Syntegrity

A fast file integrity checker written in Go. Computes cryptographic hashes for files and folders to detect content and structural changes. Uses a Merkle tree for folder hashing and concurrent goroutines for speed.

What it does

Syntegrity scans directories recursively and computes:

• Individual file hashes (SHA-256)
• Folder content hashes (hash1) - Merkle tree of all children's hashes
• Folder structure hashes (hash2) - based on immediate children names and sizes

This lets you detect both content changes and structural modifications in your file system.

Features

• Fast - Concurrent hashing with goroutines, ~6x faster than equivalent Python
• Smart caching - JSON-based cache with mtime+size validation, ~25x faster on repeat runs
• Dual hash system - Separate hashes for content vs structure integrity
• Change detection - Tracks file/folder additions, deletions, modifications between runs
• Single binary - No runtime dependencies, just build and run

Benchmark

Tested on ~/Documents (9.37 GB, 7039 files, Apple Silicon M3):

Run	Time
Cold (no cache)	2.73s
Cached	0.09s

Quick start

go build -o syntegrity .
./syntegrity /path/to/directory

Supports multiple paths and individual files:

./syntegrity /etc/config /var/log /path/to/file.txt

Usage

syntegrity [options] <path> [path...]

Flag	Description
(none)	Silent mode, only shows change detection results
-v, --verbose	Show file/folder hashes and hierarchical structure
--json	Output change detection as JSON
-t, --time	Show processing time

Default output

MODIFIED_FILE: config.txt
NEW_FILE: data.csv
FOLDER_CONTENTS_CHANGED: .

Verbose output (-v)

Processing directory: /home/data
--------------------------------------------------
Processing files:
/home/data/file1: 32c66107...
/home/data/file2: 85df9a7c...
Processed 2 files

Processing folders:
data:[content_hash];[structure_hash]
subfolder:[content_hash];[structure_hash]
Processed 2 folders

Hierarchical Structure:
--------------------------------------------------
[root_hash[file_hash/file_hash/subfolder_hash[child_hash]]]

No changes detected.

JSON output (--json)

[
  {"type": "MODIFIED_FILE", "path": "config.txt"},
  {"type": "NEW_FILE", "path": "data.csv"}
]

For folders, the format is: foldername:[hash1];[hash2]

• hash1 = content integrity (Merkle tree of all children)
• hash2 = structure integrity (immediate children names and sizes)

How it works

Hash1 (Content Hash)

Merkle tree computed bottom-up: each folder's hash is the SHA-256 of its sorted children entries (type:name:hash).

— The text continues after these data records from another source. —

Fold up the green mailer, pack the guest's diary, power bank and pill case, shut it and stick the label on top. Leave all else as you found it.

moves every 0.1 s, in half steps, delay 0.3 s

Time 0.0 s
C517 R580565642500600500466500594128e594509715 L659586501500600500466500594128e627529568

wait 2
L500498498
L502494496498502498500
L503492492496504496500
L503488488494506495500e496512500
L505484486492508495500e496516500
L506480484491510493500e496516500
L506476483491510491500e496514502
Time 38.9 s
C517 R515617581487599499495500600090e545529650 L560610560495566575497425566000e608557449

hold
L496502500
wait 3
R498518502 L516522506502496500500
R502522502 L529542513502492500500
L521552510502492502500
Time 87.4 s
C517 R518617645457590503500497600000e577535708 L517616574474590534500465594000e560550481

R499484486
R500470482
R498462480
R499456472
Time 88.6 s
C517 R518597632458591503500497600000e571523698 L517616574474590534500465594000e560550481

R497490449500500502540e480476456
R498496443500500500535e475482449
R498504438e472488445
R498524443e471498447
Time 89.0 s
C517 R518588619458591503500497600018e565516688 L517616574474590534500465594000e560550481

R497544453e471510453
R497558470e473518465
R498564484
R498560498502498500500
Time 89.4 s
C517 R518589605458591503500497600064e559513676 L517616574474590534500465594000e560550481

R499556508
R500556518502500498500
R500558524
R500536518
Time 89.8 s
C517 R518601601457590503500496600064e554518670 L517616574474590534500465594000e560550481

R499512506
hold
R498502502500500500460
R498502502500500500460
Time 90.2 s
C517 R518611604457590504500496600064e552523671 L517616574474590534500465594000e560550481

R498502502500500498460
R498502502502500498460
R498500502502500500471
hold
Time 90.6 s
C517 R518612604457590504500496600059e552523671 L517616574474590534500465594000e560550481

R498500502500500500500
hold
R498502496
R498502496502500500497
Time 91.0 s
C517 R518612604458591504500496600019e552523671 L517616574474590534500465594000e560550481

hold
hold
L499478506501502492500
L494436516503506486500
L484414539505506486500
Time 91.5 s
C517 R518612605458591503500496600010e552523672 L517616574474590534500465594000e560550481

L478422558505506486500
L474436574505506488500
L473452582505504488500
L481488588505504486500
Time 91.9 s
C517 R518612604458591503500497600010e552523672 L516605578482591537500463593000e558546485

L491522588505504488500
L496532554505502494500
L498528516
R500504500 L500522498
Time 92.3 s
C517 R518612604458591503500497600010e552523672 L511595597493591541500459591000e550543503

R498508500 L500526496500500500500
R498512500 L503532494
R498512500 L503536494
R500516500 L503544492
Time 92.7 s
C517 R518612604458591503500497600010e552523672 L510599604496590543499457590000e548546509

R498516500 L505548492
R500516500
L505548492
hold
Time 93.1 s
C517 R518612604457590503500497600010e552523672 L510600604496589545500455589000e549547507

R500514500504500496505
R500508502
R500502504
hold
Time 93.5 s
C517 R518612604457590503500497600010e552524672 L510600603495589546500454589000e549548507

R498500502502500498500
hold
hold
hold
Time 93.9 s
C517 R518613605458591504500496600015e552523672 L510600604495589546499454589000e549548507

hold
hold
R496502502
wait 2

Any change in a descendant propagates up to the root.

Hash2 (Structure Hash)

SHA-256 of immediate children names and sizes (for files) or names (for directories). Detects structural changes like renames, additions, or deletions without false positives from timestamp changes.

Change Detection

Syntegrity saves state between runs and reports the following event types:

Event	Description
DELETED_FILE	A file that existed in the previous run is now gone
DELETED_FOLDER	A folder that existed in the previous run is now gone
MODIFIED_FILE	A file's content hash has changed
NEW_FOLDER	A folder that didn't exist in the previous run
NEW_FILE	A file that didn't exist in the previous run
FOLDER_CONTENTS_CHANGED	A folder's content hash (hash1) changed, files inside were added, removed, or modified
FOLDER_STRUCTURE_CHANGED	A folder's structure hash (hash2) changed, immediate children were added, removed, or resized

Use cases

• Detect unauthorized file modifications

• Monitor system configuration changes

• Verify backup integrity

• Ensure build artifacts haven't changed

FAQ

Does caching prevent detecting file changes?

No. A cached hash is only used when the file's mtime and size are both unchanged. If a file is modified, its mtime updates, the cache entry is invalidated, and the hash is recomputed. This is the same trust model used by git, make, and rsync.

What if the content of a file changes?

Yes, it detects it. Every file is hashed with SHA-256. When a file's content changes, its hash changes, and Syntegrity reports it as MODIFIED_FILE. Because folder hashes are built as a Merkle tree from their children, a single file change also propagates up and every parent folder's content hash (hash1) will change too.

Why two hashes per folder?

Hash1 (content) tells you what is inside. If any file's content changes anywhere in the tree, hash1 changes. Hash2 (structure) tells you how it's organized. If files are added, removed, or renamed, hash2 changes. A file modified in place changes hash1 but not hash2. A file renamed changes hash2 but not hash1. This separation lets you distinguish between content tampering and structural reorganization.

Troubleshooting

Cache issues

Clear the cache to force full recomputation:

rm .syntegrity_cache.json

Permission errors

Permission errors are logged to stderr. The tool continues processing accessible files.

Technical details

• Hash algorithm: SHA-256
• Folder hashing: O(n) Merkle tree (bottom-up)
• Concurrency: goroutine pool, up to min(NumCPU, 16) workers
• Cache: .syntegrity_cache.json with mtime+size validation
• State: <dir>_state.json for change detection between runs

Requirements

• Go 1.21+
• Standard library only (no external dependencies)